To the Editor

Network meta-analysis (NMA) approaches are increasingly being used to compare treatments across multiple trials by incorporating results of both direct and indirect comparisons. To inform sound evidence-based treatment decisions, NMA studies must be based on methodologically rigorous analyses that are presented and interpreted in the context of important limitations to ensure robust scientific conclusions. Armstrong et al. [1] recently published an NMA evaluating the benefit–risk profile of treatments for plaque psoriasis. A similar analysis was previously published by the same group (Shear et al. [2]). This publication was subject to scientific criticism by Pettitt et al. [3], as it utilized an analytic approach that is inconsistent with prevailing methodological conventions. At that time, the authors (Shear et al. [2]) chose not to respond nor defend their methodological choices and assumptions. As the same methodological flaws persist in the current manuscript, further scientific discourse on the matter is needed.

Both publications [1, 2] conclude that “Risankizumab was associated with the most favorable long-term benefit-risk profile.” However, this statement is not supported by statistical analysis. The authors present risk–benefit results as surface under the cumulative rank (SUCRA) scores, which vary from 0 to 1 and can be interpreted as the proportion of therapies to which a given treatment compares favorably [4]. There are several important limitations of the SUCRA approach that can be misleading if results are not interpreted correctly. As a ranking strategy, SUCRA is agnostic to the magnitude of treatment effects and therefore artificially inflates apparent differences between therapies [5]. Indeed, SUCRA can make a treatment look favorable to comparators even if it is neither statistically nor clinically significantly superior to any other treatment on any outcome. In Armstrong’s analysis of any serious adverse event (SAE), no statistically significant differences were evident in the frequencies between risankizumab and any other treatment examined [1].
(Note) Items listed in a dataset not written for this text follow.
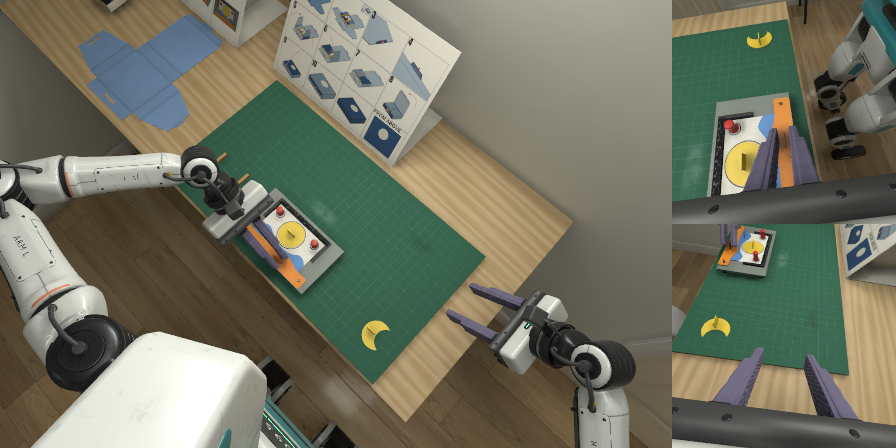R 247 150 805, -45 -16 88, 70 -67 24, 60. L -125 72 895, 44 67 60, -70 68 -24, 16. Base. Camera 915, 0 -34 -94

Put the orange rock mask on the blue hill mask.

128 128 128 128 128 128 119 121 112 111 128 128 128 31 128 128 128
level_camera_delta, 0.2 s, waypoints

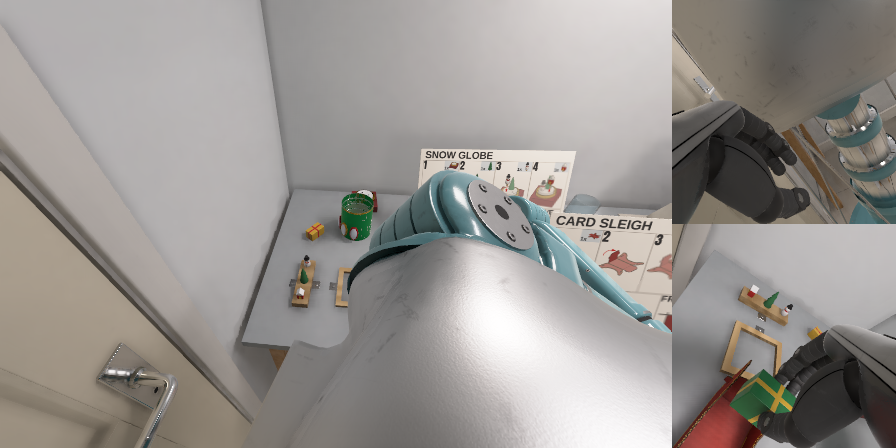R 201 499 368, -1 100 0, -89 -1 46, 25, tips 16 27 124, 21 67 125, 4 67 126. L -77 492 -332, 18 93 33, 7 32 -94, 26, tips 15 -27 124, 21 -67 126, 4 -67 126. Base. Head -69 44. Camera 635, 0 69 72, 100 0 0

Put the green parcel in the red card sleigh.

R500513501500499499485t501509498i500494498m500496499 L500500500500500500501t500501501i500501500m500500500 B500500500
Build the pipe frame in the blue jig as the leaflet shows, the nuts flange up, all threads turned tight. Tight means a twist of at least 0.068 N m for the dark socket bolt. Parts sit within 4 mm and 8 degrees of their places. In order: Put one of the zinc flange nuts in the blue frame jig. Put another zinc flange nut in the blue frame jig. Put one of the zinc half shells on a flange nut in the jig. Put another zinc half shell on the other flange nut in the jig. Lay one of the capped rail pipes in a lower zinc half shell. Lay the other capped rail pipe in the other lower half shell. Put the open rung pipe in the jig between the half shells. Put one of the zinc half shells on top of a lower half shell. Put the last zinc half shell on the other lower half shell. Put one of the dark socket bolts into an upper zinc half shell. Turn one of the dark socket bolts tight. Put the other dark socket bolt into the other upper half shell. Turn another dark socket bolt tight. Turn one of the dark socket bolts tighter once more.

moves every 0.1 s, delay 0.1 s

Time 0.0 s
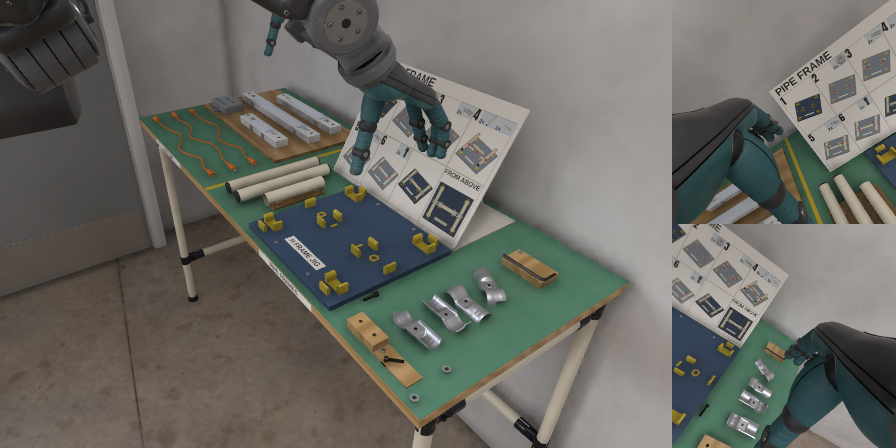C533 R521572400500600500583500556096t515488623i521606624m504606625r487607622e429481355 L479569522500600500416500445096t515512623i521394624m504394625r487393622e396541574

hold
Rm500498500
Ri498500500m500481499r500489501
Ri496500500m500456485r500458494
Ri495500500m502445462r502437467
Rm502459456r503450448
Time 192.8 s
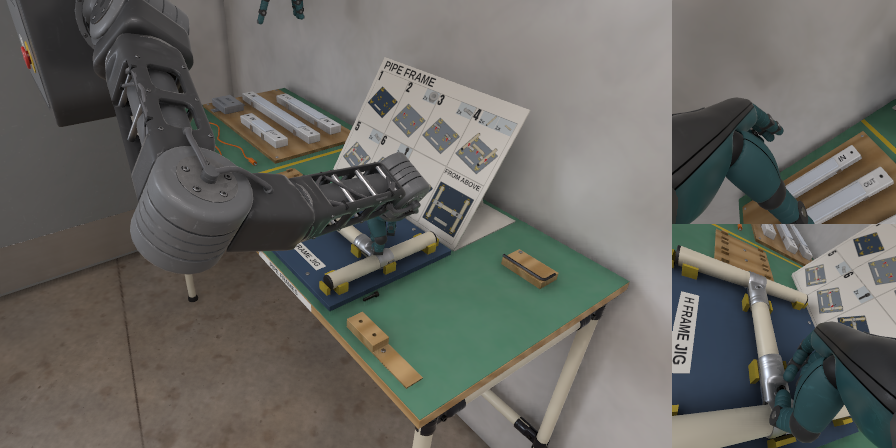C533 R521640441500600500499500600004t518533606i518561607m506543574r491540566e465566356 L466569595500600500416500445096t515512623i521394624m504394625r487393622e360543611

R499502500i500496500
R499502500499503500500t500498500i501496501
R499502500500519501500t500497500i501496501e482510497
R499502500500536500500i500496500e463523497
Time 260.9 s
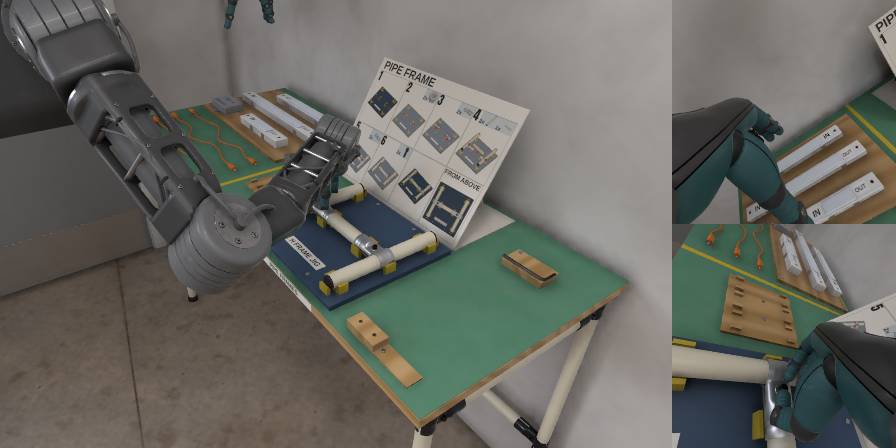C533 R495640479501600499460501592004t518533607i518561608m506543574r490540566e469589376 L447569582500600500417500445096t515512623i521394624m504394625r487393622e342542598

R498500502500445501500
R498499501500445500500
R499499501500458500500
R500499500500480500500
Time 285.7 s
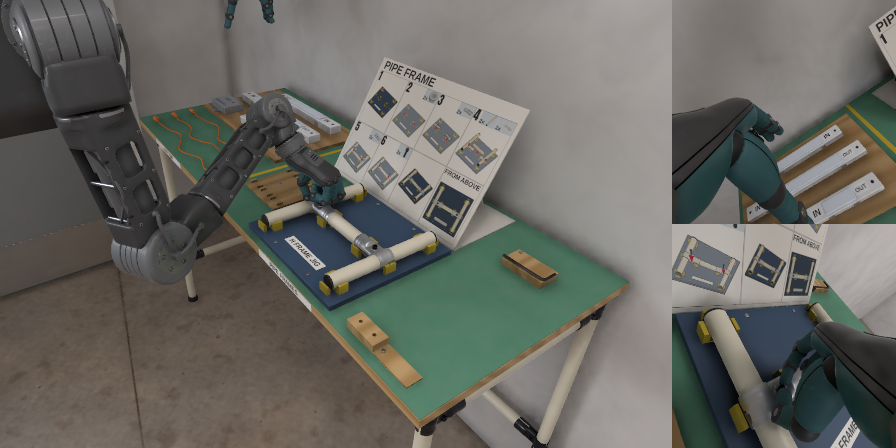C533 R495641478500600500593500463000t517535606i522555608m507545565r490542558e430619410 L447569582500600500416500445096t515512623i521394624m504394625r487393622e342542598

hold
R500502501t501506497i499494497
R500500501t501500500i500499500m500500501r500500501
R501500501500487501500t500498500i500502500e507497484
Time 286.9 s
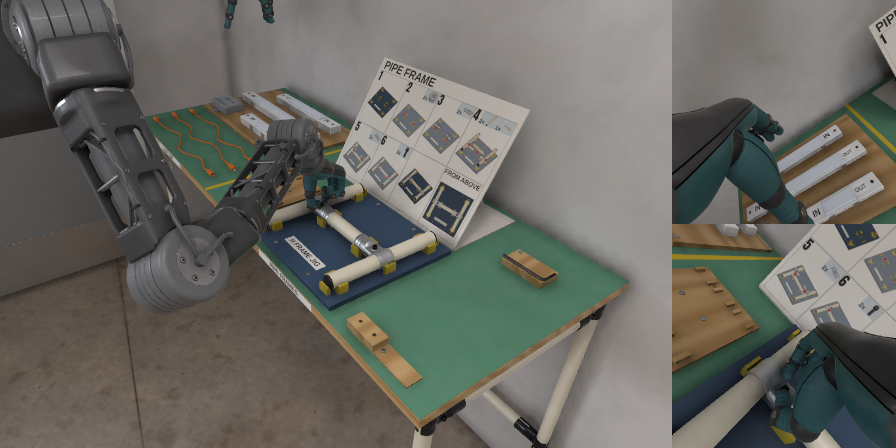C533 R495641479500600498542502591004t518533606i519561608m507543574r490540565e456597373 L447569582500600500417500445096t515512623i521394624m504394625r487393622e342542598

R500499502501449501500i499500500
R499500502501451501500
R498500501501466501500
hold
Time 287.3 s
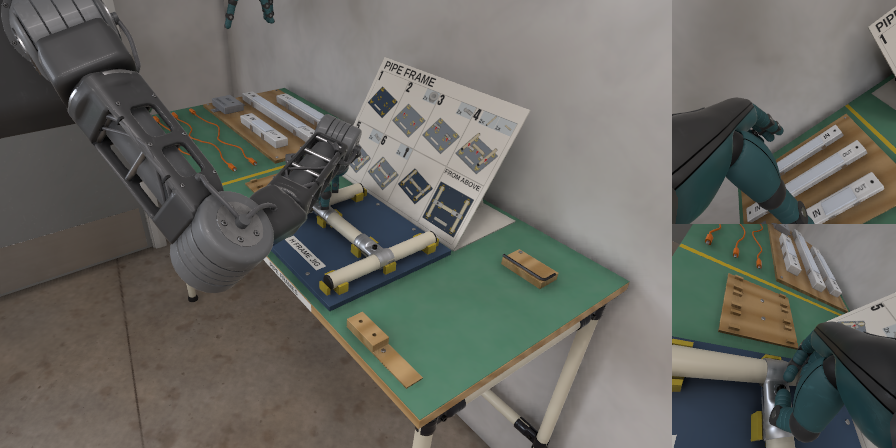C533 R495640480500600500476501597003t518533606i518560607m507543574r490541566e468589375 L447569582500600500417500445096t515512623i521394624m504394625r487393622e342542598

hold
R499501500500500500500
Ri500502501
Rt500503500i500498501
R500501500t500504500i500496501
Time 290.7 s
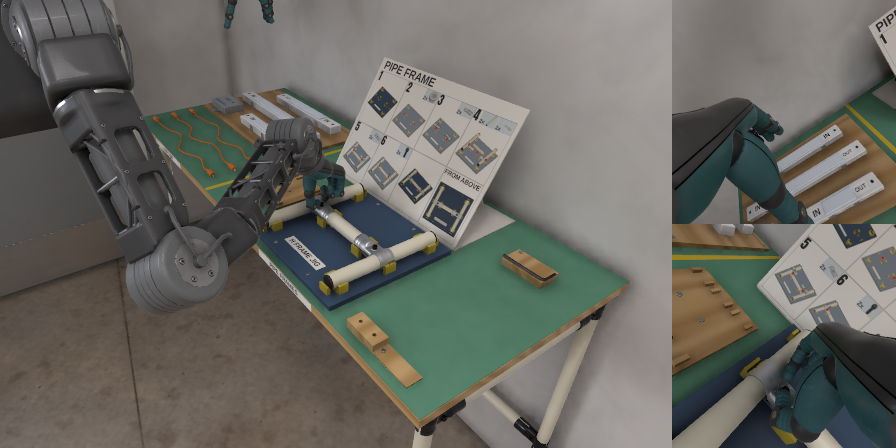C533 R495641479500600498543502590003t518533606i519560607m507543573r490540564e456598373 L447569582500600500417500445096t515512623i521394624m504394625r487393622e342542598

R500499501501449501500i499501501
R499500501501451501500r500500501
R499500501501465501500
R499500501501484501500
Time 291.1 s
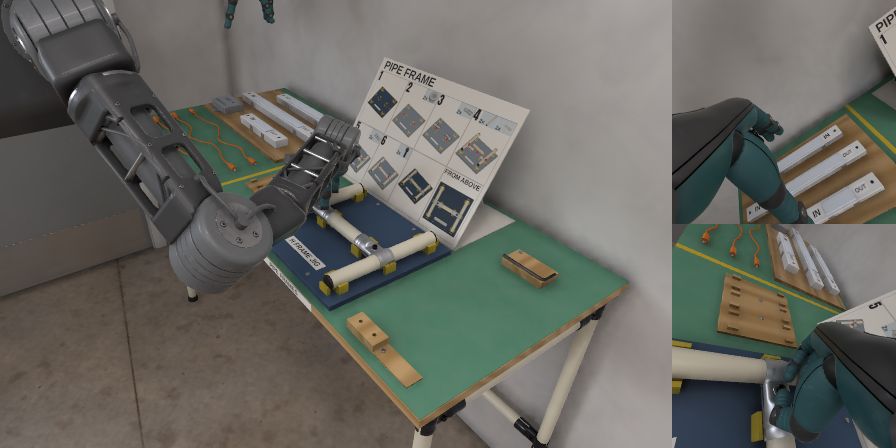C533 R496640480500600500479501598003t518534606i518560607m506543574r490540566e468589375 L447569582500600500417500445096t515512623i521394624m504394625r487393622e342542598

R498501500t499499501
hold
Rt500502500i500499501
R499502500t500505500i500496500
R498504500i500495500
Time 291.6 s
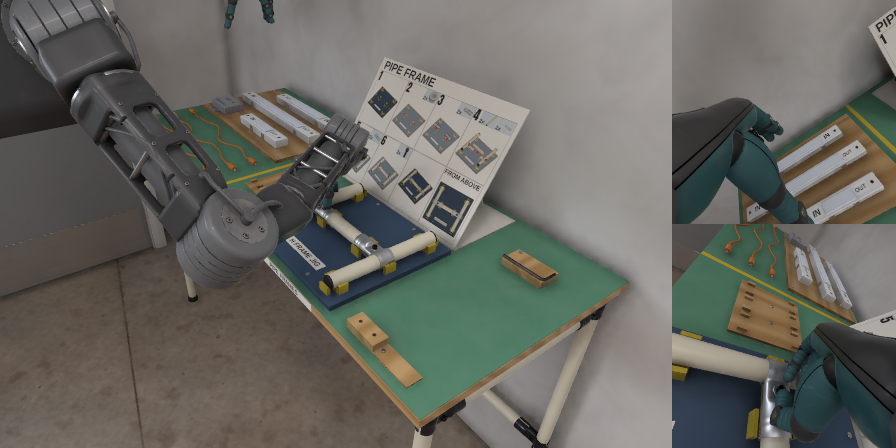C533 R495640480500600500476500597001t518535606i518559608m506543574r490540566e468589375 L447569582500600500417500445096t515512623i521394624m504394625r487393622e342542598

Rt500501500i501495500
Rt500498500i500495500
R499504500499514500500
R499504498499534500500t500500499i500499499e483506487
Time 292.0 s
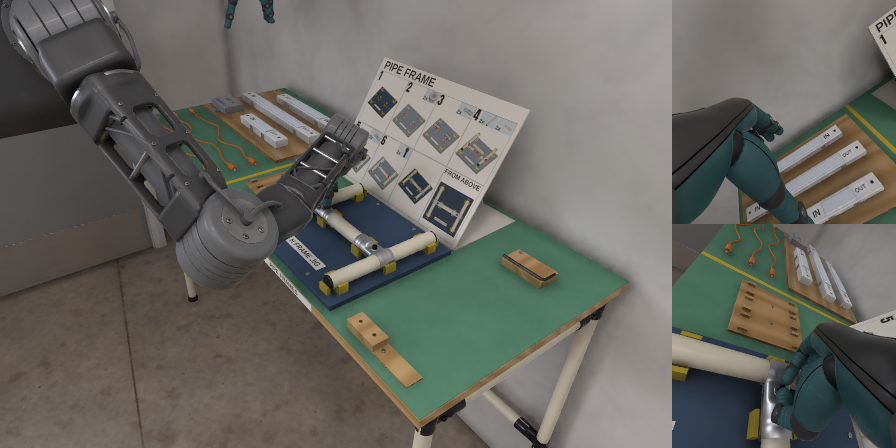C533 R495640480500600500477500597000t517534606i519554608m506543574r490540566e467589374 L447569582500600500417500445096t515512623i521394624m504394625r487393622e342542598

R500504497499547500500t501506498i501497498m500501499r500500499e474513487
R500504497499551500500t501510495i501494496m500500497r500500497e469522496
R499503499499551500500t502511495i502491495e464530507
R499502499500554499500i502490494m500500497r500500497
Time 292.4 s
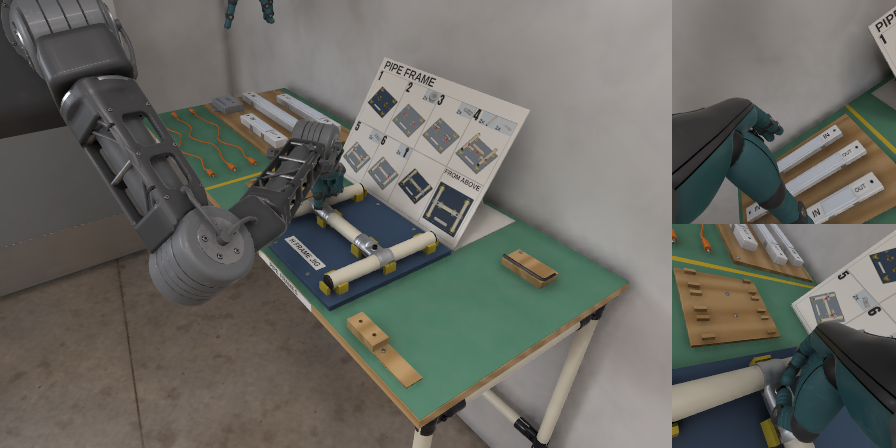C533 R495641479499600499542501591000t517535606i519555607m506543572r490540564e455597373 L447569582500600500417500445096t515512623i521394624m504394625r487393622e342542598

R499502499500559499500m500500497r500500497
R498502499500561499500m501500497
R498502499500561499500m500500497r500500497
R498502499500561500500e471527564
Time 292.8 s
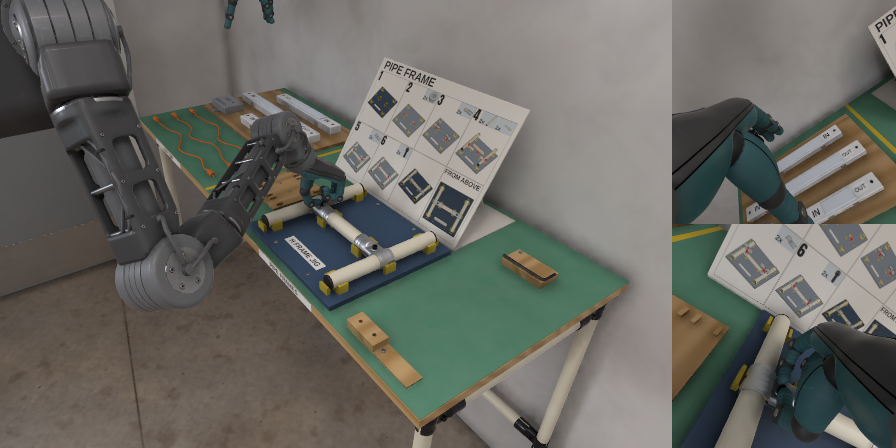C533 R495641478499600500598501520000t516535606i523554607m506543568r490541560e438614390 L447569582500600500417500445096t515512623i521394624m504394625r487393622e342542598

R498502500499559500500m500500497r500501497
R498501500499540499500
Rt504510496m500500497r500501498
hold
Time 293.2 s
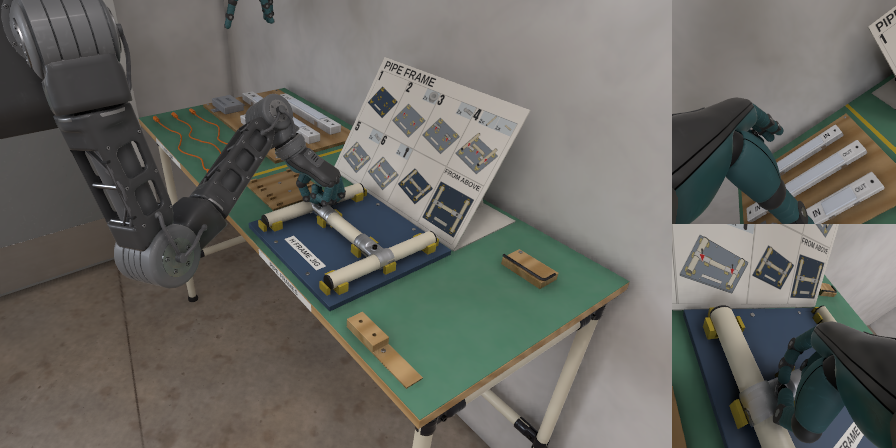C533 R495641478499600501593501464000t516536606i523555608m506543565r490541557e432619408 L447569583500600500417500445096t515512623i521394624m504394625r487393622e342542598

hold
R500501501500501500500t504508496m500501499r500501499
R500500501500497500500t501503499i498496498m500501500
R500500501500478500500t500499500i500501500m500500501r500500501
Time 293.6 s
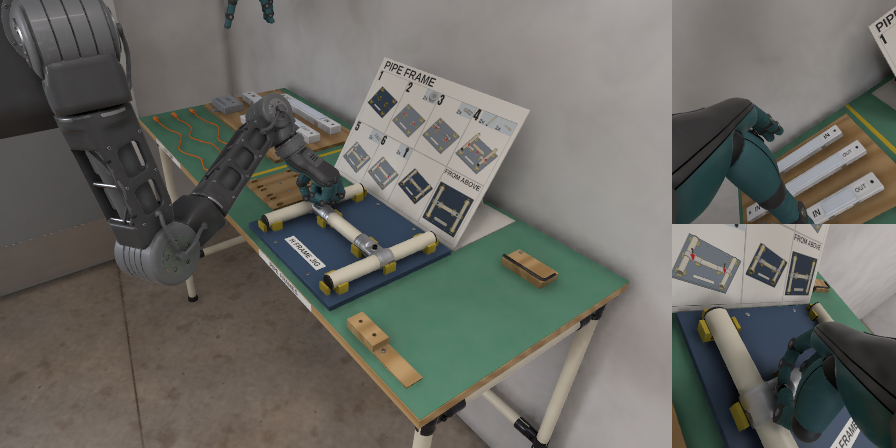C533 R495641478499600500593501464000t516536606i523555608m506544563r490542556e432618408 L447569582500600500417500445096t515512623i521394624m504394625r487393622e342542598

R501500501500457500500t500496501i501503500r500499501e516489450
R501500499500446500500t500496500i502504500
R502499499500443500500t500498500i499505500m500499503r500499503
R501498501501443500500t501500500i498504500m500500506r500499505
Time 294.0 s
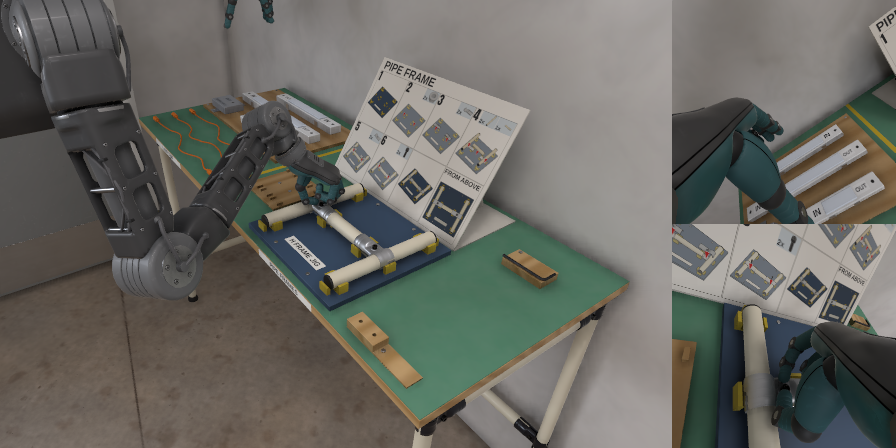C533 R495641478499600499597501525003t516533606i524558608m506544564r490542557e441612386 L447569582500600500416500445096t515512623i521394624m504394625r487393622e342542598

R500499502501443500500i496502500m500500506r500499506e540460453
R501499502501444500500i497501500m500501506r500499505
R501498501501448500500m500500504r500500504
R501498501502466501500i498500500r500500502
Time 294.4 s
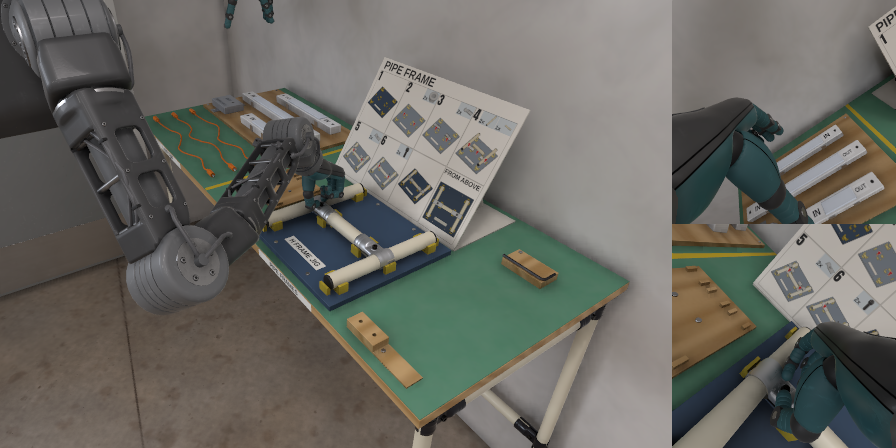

To address the limitations and provide important context for the results of SUCRA analyses, experts encourage the use of absolute risks in such studies to align with best practices [6], as well as displaying the point estimates and their credible intervals in figures. To illustrate, Fig. 1 shows how SUCRA scores magnify small differences when plotting SAEs against psoriasis area and severity index (PASI) 100 response. Plots of absolute outcomes reveal that safety trade-offs are small and uncertain, with widely overlapping credible intervals. A formal test of significant improvement in both outcomes could be achieved using commonly available multivariate methods [7], which was not presented by the authors.

Fig. 1
figure 1

Comparison of bivariate SUCRA (A) plots to absolute outcomes with estimates of uncertainty over the full (B) or restricted (C) range of values. A SUCRA values for SAE and multinomial PASI. B, C Absolute probabilities for no SAE and PASI 100. Panels B and C are identical, but panel C is presented with restricted axes to assist readability. ADA adalimumab, BIM bimekizumab, GUS guselkumab, IXE ixekizumab, PASI psoriasis area and severity index, Q2W every 2 weeks, Q4W every 4 weeks, Q8W every 8 weeks, RIS risankizumab, SAE serious adverse event, SEC secukinumab, SUCRA surface under the cumulative rank, UST ustekinumab

Although the authors did provide 95% credible intervals around the posterior median estimates for PASI, and separately for the proportions of patients that experienced SAEs [1], fixed effects models were used to conduct the NMA. Fixed effects models do not account for and appropriately reflect variation due to between-study heterogeneity, which is apparent in the wide range of placebo responses in the induction period across trials. Best practice when faced with between-trial heterogeneity is to use a random effects model and a meta-regression to adjust for variations in placebo response across trials (i.e., baseline-risk adjustment) to produce unbiased estimates [8]. Since a random effects model and baseline-risk adjustment are not possible in sparse networks, such as the one in Armstrong et al. [1], credible intervals can be misleading and unadjusted point estimates are likely confounded, meaning that the NMA should not be used for decision-making.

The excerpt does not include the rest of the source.